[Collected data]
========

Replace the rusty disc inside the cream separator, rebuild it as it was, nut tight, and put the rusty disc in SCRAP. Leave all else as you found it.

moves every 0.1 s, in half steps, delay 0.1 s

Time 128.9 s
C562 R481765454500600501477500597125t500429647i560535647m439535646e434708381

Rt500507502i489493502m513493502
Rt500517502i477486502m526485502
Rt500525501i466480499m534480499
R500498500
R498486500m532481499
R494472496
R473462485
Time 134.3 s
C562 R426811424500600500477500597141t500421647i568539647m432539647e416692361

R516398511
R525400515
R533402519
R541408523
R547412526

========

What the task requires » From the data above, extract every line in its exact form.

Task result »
Replace the rusty disc inside the cream separator, rebuild it as it was, nut tight, and put the rusty disc in SCRAP. Leave all else as you found it.

moves every 0.1 s, in half steps, delay 0.1 s

Time 128.9 s
C562 R481765454500600501477500597125t500429647i560535647m439535646e434708381

Rt500507502i489493502m513493502
Rt500517502i477486502m526485502
Rt500525501i466480499m534480499
R500498500
R498486500m532481499
R494472496
R473462485
Time 134.3 s
C562 R426811424500600500477500597141t500421647i568539647m432539647e416692361

R516398511
R525400515
R533402519
R541408523
R547412526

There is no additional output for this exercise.